Lo que nos deja con el mojito bien delicioso si nos convencemos de que la crítica estética, como dicen algunos, no ha de proponerse infundir conocimientos cuanto comunicar emociones. Llegan a sostener la afirmación de que la estética forma un tipo de saber sui generis, es decir, que vale tanto para lo ortodoxo como para lo heterodoxo, lo gnoseológico, lo iconoclasta, lo hereje, lo caótico retórico o el espacio apagado por no pagar la luz.

Si, es verdad que una crítica de los significantes no puede quedarse viuda porque por sí misma es insuficiente, debe arrejuntarse con una crítica del sentido por si se pierde en tantos universos conceptuales y mixtificadores como hay, ya como embriones o ya como gérmenes pomposos, que desfilan en todos los frentes artístico-culturales. 

Por lo que tenemos que seguir vinculados a esa aprehensión auténtica y verdadera del pasado, porque nos procura para los desesperados un signo ontológico que le es propio: el de la negación y el no ser. Lo que es al mismo tiempo la liberación del valor obligatorio del ser, cuyo conflicto interno no deja de asustarnos, de incrementar nuestro terror.
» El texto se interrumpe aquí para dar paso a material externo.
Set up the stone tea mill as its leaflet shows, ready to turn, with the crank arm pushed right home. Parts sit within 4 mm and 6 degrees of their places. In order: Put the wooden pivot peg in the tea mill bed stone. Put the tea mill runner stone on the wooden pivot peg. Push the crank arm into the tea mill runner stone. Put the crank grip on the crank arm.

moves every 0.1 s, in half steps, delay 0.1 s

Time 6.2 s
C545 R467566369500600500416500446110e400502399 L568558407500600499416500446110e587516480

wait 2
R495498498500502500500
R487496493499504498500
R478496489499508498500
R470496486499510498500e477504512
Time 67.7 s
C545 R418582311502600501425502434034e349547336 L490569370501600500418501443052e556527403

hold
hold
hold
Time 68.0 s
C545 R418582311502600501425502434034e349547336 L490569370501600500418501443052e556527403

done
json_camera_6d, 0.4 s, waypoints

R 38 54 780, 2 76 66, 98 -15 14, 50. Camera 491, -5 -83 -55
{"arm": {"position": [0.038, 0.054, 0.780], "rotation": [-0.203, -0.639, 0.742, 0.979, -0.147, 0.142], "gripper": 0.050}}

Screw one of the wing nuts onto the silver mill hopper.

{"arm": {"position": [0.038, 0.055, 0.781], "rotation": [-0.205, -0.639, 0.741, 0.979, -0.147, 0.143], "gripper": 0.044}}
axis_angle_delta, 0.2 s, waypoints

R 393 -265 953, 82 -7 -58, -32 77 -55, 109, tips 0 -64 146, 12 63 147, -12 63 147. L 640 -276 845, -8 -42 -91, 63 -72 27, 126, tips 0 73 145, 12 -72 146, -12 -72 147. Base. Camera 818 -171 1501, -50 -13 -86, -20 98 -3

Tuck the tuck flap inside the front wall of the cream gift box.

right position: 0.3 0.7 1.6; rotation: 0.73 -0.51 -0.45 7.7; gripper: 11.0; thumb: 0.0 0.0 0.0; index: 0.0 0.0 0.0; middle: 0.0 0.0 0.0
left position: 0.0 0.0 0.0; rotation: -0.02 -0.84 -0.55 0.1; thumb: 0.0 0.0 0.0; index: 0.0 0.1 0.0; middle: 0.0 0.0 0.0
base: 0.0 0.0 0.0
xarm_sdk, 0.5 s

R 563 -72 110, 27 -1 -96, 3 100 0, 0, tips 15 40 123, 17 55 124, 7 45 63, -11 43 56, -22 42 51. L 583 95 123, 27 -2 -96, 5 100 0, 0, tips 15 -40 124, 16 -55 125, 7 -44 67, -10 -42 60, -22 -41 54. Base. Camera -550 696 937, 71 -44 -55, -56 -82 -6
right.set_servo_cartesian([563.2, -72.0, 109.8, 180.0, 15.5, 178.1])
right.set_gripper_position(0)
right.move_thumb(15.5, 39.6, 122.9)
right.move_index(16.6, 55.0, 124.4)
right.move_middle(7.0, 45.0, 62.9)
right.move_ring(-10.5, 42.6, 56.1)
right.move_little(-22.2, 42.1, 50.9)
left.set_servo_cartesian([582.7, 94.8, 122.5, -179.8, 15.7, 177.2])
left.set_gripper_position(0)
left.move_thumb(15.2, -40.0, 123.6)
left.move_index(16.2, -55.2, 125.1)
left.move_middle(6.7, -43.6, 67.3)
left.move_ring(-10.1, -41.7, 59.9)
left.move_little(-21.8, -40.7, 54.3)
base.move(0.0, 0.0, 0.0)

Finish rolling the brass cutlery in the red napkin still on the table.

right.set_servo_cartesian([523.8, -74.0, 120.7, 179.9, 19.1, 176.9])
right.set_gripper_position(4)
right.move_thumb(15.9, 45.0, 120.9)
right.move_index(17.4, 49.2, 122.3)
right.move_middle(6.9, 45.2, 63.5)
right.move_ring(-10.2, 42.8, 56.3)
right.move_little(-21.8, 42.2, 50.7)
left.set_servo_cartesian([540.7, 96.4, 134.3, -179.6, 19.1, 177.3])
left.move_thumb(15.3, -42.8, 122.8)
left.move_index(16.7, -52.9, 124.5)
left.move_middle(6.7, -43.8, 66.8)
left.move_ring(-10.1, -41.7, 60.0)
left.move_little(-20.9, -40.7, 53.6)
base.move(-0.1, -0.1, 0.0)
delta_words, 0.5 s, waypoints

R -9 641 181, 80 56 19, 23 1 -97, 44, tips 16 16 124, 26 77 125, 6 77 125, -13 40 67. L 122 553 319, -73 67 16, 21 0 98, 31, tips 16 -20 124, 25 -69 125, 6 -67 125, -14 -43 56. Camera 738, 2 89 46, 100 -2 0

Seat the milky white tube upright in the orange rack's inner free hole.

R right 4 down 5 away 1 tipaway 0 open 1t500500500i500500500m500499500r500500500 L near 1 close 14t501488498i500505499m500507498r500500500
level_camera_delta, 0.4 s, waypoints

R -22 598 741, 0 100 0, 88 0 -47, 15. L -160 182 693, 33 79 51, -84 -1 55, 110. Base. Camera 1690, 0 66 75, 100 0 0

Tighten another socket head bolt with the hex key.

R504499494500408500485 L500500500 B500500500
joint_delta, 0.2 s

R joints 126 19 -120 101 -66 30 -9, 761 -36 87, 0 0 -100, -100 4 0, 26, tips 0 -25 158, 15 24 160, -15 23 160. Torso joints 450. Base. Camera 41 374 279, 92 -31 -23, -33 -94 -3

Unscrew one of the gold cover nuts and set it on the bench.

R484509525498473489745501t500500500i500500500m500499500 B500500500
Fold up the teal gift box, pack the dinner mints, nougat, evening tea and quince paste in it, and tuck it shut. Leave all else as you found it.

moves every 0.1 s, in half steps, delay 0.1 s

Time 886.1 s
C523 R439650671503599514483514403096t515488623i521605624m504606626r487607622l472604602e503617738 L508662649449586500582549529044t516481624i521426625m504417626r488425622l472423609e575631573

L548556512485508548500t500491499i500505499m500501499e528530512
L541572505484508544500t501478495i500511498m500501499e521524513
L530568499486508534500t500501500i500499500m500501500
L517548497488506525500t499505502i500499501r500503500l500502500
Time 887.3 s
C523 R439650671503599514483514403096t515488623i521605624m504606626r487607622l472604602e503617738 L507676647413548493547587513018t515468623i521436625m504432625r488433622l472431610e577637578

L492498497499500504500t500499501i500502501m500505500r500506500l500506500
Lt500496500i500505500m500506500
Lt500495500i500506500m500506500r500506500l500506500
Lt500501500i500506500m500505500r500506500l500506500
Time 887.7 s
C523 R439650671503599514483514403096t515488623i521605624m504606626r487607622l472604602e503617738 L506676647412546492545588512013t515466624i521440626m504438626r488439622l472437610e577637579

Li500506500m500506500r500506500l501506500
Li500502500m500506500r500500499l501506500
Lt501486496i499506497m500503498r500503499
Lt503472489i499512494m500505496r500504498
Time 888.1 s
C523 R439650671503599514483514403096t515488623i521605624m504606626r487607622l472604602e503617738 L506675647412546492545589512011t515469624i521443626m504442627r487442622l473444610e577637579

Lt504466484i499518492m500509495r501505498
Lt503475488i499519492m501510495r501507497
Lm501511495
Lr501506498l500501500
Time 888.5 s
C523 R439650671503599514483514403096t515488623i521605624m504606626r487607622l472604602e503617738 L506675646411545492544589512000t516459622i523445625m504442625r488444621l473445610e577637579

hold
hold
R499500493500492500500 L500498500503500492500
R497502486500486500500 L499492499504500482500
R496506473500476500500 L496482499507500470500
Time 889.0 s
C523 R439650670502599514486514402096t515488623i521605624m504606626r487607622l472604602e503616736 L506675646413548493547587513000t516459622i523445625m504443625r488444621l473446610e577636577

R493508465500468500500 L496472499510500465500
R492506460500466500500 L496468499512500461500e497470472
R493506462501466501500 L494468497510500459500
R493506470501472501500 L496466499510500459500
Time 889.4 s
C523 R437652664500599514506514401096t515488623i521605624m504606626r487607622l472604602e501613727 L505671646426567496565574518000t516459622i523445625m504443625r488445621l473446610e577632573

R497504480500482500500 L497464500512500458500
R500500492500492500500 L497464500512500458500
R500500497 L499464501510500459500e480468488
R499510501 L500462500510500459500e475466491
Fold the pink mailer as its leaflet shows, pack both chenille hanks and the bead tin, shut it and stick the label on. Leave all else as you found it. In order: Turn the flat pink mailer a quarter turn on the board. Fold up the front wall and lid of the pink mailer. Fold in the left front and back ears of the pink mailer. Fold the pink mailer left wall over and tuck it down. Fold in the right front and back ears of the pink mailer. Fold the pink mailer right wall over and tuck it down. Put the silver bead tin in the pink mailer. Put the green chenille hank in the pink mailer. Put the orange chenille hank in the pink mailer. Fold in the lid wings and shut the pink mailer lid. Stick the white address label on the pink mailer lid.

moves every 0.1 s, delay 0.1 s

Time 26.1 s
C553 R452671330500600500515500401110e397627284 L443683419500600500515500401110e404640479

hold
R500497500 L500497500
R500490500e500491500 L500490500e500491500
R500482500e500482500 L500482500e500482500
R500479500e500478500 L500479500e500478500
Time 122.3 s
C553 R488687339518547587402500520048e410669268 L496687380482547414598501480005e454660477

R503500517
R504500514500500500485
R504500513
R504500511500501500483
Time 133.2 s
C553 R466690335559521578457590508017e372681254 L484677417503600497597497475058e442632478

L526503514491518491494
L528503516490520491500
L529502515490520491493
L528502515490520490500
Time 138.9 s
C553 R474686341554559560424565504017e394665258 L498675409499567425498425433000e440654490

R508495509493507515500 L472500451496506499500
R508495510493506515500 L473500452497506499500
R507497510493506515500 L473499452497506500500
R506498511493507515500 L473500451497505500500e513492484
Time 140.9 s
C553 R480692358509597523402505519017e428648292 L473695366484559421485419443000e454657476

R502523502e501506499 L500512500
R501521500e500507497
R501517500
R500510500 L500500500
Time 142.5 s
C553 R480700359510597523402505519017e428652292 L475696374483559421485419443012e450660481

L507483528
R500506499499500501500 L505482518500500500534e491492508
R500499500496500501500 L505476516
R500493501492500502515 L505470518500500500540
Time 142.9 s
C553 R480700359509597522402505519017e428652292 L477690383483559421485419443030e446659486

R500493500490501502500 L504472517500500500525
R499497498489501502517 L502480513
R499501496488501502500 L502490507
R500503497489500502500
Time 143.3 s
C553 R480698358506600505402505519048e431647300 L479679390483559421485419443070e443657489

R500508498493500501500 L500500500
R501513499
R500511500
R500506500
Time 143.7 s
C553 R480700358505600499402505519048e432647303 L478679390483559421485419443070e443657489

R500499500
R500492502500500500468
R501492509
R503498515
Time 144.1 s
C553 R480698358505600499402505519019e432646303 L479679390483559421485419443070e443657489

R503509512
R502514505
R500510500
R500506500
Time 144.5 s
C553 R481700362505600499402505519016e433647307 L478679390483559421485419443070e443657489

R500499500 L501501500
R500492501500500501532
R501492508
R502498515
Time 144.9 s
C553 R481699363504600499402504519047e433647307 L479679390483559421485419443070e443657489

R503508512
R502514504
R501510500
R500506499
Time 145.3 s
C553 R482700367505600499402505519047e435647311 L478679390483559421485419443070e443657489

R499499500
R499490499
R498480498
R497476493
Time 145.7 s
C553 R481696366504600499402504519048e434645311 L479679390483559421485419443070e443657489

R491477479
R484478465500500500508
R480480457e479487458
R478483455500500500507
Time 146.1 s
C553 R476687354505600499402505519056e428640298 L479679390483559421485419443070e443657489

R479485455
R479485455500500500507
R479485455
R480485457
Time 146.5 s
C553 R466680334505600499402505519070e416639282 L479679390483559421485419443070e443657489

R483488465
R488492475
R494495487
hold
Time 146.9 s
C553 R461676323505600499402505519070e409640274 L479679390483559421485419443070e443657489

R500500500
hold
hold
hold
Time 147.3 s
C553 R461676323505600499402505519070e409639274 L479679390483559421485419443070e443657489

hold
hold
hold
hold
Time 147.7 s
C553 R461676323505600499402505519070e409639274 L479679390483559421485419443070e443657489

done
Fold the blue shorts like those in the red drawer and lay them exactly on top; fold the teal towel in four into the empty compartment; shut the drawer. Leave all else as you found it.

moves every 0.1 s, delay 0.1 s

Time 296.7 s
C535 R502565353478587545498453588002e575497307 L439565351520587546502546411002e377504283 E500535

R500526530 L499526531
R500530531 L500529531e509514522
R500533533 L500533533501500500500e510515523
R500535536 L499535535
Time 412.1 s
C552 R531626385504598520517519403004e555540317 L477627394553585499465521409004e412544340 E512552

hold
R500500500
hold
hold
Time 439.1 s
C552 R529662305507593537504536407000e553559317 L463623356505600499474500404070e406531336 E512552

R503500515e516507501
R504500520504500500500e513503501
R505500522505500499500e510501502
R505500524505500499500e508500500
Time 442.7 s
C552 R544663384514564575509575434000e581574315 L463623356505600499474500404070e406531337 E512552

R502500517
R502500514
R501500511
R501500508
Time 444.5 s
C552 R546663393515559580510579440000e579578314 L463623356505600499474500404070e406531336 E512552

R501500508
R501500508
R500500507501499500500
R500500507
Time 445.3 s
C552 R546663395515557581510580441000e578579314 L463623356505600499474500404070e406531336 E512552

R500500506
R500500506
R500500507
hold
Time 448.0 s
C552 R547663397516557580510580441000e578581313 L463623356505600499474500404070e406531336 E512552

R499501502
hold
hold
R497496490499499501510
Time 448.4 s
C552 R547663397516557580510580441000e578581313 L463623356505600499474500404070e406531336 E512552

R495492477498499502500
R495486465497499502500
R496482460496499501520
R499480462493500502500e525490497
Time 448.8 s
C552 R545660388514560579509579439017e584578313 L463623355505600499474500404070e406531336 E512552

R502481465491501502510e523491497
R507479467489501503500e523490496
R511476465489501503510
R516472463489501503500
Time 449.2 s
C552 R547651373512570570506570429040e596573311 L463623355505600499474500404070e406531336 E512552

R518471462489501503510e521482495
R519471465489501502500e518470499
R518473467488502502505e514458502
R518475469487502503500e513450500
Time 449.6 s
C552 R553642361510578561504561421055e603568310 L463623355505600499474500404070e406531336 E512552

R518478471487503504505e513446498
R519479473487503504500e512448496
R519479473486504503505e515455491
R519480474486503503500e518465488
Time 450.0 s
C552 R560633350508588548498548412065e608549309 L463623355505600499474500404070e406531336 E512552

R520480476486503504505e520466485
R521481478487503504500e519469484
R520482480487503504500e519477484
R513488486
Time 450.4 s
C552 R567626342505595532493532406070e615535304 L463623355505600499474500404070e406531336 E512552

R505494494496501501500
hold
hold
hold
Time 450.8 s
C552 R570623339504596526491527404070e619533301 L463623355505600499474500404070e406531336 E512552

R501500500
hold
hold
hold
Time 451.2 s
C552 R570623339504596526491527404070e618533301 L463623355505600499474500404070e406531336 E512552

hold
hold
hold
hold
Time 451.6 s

Por eso, el artista genuino, presa de ese temor, juzga, sopesa, valora continuamente la validez de lo expresivo, de lo deformado, roto, intuitivo, mental, hermético y contradictorio; así como de lo temperamental, inventivo, camaleónico, artificial, abyecto e irredento, sabiendo o ignorando orígenes y principios, sólo estando seguro de que su destino es el de culminar la obra y, volviendo la vista hacia ella, comprender que la forma que la estructura e identifica es la que al fin ha constituido la realización de su descubrimiento.     

Y seguimos hablando del fin del arte, del fin de la incansable voluntad creadora de los sueños y deseos humanos, la que no tendrá lugar en tanto en cuanto sigamos percibiendo todavía que los hombres persisten en conformar su propia y lánguida vida.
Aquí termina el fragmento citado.